Maryland missed a federal bench mark for distributing millions of dollars in emergency assistance to help tenants pay their rent, the Treasury Department told a U.S. senator, drawing a warning from the agency.
The department said in an Oct. 26 email to Sen. Chris Van Hollen that Maryland is among the states that could lose some of the funding because it failed to spend 30% of the money by Sept. 30.
“As you know, Maryland is one of the states that may be subject to reallocation because it is below the 30% expenditure ratio,” said the email, which was obtained by The Baltimore Sun.
Van Hollen and fellow Democratic Maryland senator Ben Cardin sent a letter on Friday to Kenneth Holt, secretary of the state Department of Housing & Community Development, urging the agency to speed up the disbursement of the money, which is intended to help renters avoid eviction during the pandemic.
The state needs to act quickly “to avoid having these funds revoked by the Treasury Department beginning on November 15th, leaving tens of thousands of vulnerable Marylanders needlessly at risk of losing their homes,” the letter said.
Many other states or territories have also not moved as quickly as Treasury had hoped. According to Treasury data, about three-fifths of the states joined Maryland in not meeting the initial timeline.
The Treasury Department has told states that they needed to have spent 30% — Maryland’s figure was between 25% and 30% — or have allocated at least 65% of the funds by the end of September. It said it would begin reallocating states’ unspent money in mid-November unless remedial action was taken.
Mike Ricci, a spokesman for Republican Gov. Larry Hogan, told The Sun: “The state is not at any risk of reallocation of funds, and it is false to claim otherwise.” He accused Van Hollen of not doing his “homework.”
The Treasury Department recently told states there are a few ways for states to avoid or mitigate losing funds, including submitting “program improvement” plans detailing their approaches. A Treasury spokesperson declined to respond Friday to questions from The Sun specifically about Maryland’s situation.
Ricci cited forecasts from the Department of Housing & Community Development to demonstrate the state’s progress.
“Based on the department’s projections, the October report will reflect that the state has more than exceeded Treasury’s targets,” Ricci said. “We have said all along that we are well on track to exceed those targets.”
Maryland launched its Emergency Rental Assistance Program in May 2020 with the help of $401 million in federal money approved for pandemic relief. About $143 million of that pot was divided among the state’s eight largest jurisdictions, including Baltimore City, while the remaining money was allocated to the Department of Housing & Community Development for statewide distribution.
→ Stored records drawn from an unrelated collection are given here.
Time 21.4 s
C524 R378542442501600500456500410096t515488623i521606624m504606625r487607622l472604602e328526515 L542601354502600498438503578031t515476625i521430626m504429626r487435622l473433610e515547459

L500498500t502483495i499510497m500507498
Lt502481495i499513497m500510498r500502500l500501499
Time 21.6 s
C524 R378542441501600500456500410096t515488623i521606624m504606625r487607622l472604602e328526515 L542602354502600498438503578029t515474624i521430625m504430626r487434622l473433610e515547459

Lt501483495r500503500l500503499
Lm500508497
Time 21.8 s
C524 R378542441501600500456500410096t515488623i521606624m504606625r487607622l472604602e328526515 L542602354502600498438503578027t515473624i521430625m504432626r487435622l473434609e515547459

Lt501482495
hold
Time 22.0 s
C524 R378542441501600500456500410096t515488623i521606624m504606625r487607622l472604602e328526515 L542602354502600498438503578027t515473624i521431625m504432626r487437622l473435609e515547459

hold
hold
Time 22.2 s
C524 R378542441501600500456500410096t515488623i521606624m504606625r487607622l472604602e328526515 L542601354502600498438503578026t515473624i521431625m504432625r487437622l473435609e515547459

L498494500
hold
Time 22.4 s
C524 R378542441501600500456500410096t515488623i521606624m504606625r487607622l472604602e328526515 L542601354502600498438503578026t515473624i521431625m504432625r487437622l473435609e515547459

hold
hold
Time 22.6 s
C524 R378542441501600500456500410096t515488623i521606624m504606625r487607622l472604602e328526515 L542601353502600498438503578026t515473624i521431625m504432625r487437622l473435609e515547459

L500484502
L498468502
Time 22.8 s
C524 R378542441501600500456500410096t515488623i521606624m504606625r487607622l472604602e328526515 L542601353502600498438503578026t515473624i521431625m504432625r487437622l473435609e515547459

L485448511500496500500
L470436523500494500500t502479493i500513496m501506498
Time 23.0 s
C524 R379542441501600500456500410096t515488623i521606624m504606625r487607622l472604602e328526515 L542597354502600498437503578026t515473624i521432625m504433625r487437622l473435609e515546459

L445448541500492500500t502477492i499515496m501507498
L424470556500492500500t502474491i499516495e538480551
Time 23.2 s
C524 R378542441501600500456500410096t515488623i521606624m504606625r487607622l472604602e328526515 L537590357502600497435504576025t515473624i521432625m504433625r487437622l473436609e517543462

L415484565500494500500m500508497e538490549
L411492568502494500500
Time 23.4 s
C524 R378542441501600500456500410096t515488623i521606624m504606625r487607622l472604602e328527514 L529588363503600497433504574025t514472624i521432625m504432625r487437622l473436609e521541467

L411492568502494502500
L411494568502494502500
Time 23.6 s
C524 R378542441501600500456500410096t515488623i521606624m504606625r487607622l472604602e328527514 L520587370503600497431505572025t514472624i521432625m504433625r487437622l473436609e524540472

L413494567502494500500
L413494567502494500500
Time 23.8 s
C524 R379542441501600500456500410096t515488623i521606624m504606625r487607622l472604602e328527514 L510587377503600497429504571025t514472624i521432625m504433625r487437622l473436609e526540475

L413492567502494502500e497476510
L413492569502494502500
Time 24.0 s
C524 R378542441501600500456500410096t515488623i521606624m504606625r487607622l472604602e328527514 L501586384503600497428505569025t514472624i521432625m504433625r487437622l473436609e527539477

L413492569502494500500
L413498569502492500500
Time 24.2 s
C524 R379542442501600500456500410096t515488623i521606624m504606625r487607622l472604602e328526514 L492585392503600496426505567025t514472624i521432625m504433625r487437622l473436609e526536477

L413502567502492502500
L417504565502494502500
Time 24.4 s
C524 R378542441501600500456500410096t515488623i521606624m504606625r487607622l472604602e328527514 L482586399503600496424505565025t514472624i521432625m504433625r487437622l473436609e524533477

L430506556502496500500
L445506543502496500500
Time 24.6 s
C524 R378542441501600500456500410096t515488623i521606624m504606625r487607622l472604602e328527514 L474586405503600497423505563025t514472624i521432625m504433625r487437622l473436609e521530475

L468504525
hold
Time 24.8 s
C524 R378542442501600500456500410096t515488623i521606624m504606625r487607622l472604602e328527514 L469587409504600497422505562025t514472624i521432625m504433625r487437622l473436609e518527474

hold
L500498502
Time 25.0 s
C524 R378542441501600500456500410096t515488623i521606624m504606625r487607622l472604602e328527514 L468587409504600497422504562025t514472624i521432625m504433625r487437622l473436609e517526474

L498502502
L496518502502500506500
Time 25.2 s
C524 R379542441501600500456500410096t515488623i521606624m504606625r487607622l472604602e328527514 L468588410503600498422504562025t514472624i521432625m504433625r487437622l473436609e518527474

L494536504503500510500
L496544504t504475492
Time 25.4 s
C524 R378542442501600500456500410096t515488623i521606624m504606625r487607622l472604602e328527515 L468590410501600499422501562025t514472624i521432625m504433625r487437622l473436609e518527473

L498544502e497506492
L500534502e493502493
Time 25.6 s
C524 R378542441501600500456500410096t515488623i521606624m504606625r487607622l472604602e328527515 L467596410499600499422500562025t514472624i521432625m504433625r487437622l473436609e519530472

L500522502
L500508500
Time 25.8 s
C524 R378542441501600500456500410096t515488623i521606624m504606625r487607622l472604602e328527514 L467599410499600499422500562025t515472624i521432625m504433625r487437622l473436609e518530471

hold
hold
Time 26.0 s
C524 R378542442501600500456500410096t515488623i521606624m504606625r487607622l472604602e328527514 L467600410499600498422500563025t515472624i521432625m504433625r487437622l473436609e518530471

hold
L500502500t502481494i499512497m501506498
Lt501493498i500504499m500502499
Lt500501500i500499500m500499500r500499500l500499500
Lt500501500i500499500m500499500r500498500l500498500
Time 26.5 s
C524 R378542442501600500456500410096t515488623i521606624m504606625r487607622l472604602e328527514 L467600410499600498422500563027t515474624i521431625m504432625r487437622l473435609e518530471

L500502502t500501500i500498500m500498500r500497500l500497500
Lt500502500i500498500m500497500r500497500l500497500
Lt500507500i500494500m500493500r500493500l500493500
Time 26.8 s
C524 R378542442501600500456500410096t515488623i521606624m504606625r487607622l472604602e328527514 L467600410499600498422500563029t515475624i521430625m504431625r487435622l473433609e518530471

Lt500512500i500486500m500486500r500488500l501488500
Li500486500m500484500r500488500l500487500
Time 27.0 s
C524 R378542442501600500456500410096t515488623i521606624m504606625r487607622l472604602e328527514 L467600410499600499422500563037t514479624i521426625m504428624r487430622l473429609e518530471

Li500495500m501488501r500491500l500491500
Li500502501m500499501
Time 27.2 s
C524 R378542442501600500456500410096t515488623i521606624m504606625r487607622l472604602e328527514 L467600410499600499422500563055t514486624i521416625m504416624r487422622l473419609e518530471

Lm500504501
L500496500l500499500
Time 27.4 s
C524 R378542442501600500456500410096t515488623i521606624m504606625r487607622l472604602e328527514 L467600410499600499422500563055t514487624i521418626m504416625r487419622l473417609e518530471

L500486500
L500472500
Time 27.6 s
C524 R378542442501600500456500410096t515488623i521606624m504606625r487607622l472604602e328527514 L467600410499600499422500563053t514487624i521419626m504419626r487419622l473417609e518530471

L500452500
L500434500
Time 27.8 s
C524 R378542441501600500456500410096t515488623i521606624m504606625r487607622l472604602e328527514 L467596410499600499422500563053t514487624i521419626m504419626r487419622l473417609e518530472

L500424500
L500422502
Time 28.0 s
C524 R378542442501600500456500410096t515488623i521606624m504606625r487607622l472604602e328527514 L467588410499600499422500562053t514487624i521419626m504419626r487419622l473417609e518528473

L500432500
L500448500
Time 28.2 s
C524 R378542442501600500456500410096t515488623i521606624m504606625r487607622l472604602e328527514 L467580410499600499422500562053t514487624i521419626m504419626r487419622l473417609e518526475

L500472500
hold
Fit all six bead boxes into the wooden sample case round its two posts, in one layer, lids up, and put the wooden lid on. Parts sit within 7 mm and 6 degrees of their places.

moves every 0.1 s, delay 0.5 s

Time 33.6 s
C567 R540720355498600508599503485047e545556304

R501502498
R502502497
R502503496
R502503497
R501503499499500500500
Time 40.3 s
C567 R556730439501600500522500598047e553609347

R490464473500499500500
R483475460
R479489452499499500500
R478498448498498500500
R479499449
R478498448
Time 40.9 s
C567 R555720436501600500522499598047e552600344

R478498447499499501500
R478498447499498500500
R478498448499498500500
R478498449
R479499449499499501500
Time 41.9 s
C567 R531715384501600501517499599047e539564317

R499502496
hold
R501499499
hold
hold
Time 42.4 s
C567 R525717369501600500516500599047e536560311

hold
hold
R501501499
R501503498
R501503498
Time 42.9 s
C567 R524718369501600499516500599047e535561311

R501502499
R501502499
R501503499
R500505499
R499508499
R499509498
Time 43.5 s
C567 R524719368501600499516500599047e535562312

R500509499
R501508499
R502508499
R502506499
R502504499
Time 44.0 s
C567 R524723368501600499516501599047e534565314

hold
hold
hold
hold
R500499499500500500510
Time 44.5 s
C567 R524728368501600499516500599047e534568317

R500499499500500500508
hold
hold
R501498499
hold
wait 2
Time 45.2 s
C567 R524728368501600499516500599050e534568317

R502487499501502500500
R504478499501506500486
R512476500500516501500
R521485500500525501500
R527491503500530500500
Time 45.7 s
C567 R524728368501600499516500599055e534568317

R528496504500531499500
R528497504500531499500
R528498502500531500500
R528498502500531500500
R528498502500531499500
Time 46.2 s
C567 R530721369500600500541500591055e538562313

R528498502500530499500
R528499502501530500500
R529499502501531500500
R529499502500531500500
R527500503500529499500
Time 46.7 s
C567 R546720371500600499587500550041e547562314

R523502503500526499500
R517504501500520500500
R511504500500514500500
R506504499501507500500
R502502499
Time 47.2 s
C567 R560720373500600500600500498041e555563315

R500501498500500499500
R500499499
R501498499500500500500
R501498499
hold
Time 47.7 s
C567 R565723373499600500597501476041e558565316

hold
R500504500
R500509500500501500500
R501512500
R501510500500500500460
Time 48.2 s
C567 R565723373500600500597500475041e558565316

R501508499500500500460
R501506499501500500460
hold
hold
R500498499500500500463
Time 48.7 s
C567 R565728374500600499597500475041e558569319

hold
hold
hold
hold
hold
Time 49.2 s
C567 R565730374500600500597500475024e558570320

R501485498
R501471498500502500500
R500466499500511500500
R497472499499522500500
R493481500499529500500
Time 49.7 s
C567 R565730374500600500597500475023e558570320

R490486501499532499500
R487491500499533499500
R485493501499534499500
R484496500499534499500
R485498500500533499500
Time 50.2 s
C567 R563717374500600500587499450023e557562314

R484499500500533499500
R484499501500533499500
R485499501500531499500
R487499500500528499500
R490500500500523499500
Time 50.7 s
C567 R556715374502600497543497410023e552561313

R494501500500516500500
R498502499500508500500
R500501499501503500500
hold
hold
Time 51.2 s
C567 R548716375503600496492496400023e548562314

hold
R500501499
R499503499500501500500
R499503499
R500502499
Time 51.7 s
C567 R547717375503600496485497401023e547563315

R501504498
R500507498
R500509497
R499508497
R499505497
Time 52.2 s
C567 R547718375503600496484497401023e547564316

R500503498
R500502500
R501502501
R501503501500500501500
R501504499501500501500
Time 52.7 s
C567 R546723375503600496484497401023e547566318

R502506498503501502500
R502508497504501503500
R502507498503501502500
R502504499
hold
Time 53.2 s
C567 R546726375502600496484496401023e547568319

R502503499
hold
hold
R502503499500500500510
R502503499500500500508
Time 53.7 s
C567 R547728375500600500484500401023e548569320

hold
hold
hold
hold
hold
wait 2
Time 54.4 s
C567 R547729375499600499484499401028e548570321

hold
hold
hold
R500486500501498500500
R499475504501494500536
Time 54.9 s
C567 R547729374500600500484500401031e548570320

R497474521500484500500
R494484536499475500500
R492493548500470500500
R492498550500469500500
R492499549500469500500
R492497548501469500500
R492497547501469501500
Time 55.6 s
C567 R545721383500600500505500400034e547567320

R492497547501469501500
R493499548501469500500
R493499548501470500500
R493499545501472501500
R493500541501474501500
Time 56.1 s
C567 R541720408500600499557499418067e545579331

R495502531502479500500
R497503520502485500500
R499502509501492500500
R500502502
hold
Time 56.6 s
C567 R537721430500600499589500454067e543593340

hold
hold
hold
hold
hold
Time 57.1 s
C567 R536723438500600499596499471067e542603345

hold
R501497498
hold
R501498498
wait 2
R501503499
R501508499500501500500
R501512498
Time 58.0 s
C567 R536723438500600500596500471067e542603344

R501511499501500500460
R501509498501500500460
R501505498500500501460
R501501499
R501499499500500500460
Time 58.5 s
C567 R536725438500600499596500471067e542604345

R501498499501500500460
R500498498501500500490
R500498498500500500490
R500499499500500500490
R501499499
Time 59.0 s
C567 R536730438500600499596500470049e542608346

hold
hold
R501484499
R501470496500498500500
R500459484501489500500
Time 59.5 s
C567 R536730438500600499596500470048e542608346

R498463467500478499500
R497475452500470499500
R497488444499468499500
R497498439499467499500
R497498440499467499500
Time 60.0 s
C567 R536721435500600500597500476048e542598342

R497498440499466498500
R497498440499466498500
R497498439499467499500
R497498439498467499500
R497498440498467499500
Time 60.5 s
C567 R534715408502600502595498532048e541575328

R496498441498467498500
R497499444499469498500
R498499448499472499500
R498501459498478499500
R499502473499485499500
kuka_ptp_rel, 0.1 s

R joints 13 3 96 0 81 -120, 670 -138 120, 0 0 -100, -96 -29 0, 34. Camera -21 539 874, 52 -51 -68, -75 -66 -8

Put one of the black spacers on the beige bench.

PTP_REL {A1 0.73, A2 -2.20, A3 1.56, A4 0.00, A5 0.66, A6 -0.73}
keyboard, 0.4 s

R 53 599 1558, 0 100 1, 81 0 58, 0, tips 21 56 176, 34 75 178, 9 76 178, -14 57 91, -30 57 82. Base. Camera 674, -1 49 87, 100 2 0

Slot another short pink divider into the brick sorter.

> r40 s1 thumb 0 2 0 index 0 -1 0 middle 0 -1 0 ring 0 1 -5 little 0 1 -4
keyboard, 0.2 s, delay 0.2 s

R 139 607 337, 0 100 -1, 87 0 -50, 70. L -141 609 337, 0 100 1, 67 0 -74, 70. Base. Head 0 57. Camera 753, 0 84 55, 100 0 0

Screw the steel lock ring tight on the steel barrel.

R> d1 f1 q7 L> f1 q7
The money was intended to help state residents at risk of losing their homes. State eviction protections expired on Aug. 15 and a federal eviction moratorium expired at the end of that same month.
In their letter, Van Hollen and Cardin noted that several surrounding jurisdictions, including Virginia, Pennsylvania and Washington, D.C., have spent larger portions of their funding than Maryland, “as have all local government grantees.”
The senators cited Anne Arundel County (74%), Baltimore City (85%), Frederick County (71%), and Prince George’s County (88%).
In August, Ricci chided local government officials, particularly Baltimore City, for their slow pace in distributing money.